Dos semanas después de que el príncipe Andrés anunciara su intención de renunciar a sus honores reales, el rey Carlos III formaliza la retirada de títulos y tratamientos. La decisión también incluye la orden de desalojo de su residencia oficial, la imponente Royal Lodge.
Cese de Títulos y Notificación de Desalojo
Según un comunicado reseñado por la prensa, el príncipe Andrés dejará de ser conocido por sus títulos reales y será referido como Andrew Mountbatten Windsor. La medida más contundente, sin embargo, se centra en su vivienda:
Se ha enviado una notificación formal para rescindir el contrato de arrendamiento de Royal Lodge, la mansión de 30 habitaciones que el príncipe habitaba y que estaba protegida por un contrato con The Crown State.
Andrés deberá mudarse a un alojamiento privado, ya que el rey desea que deje vacante la residencia, considerada de una categoría superior a la que le correspondía tras su retiro de la vida pública en 2019.
La Casa Real subrayó que estas acciones son «necesarias» a pesar de que Andrés «continúa negando las alegaciones contra él» en relación con su vínculo con Jeffrey Epstein. El comunicado enfatizó la solidaridad de la monarquía con «las víctimas y supervivientes de cualquier tipo de abuso».

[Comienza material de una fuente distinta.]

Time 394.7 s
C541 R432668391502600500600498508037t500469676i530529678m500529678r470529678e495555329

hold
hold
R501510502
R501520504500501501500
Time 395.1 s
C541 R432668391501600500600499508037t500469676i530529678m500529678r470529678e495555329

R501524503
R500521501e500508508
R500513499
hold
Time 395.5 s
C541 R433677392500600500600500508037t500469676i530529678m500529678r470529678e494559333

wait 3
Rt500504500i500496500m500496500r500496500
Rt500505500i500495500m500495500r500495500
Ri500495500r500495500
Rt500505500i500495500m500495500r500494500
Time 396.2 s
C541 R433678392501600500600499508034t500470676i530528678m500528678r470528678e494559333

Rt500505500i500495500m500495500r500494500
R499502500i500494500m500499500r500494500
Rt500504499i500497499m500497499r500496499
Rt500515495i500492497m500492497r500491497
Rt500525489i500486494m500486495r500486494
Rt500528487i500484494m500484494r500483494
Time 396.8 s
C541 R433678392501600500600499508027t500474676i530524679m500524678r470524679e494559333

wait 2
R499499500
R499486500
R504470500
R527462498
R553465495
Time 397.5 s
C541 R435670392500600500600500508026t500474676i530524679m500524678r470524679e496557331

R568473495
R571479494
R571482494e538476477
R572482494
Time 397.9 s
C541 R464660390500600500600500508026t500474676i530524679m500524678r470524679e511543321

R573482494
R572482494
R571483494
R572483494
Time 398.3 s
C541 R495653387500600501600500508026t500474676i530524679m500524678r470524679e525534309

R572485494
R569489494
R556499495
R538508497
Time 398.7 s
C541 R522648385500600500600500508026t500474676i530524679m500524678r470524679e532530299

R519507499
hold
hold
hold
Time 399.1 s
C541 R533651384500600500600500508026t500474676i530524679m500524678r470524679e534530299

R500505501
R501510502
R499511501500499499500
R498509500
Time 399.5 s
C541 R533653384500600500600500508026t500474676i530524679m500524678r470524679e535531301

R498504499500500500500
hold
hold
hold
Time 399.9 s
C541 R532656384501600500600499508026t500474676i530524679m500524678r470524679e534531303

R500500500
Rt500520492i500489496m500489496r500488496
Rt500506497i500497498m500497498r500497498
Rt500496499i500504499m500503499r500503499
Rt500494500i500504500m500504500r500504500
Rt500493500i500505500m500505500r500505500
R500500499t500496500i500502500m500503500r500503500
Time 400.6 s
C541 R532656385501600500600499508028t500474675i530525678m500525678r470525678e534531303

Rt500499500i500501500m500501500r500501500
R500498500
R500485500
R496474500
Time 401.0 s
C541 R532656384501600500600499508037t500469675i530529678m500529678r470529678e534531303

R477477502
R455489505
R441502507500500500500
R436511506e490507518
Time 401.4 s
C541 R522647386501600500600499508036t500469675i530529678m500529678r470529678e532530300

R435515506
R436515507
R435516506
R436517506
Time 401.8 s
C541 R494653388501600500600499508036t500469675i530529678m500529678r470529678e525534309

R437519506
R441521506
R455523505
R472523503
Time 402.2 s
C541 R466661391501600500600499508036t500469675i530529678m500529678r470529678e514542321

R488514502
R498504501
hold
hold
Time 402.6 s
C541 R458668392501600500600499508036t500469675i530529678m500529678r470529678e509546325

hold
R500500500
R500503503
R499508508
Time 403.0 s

Impacto Familiar y Próximos Pasos
El primer movimiento formal de Carlos III implica el envío de órdenes reales al Lord Canciller para la retirada del ducado de York, el título de príncipe y el tratamiento de Alteza Real. Se espera que Andrés no oponga objeción a este proceso.
Es importante destacar que esta decisión no afecta a las hijas de Andrés, las princesas Beatriz y Eugenia, quienes mantienen sus títulos. El rey Carlos III consideró vital que cualquier medida contra su hermano dejara indemnes a sus sobrinas, consideradas activos importantes para la monarquía.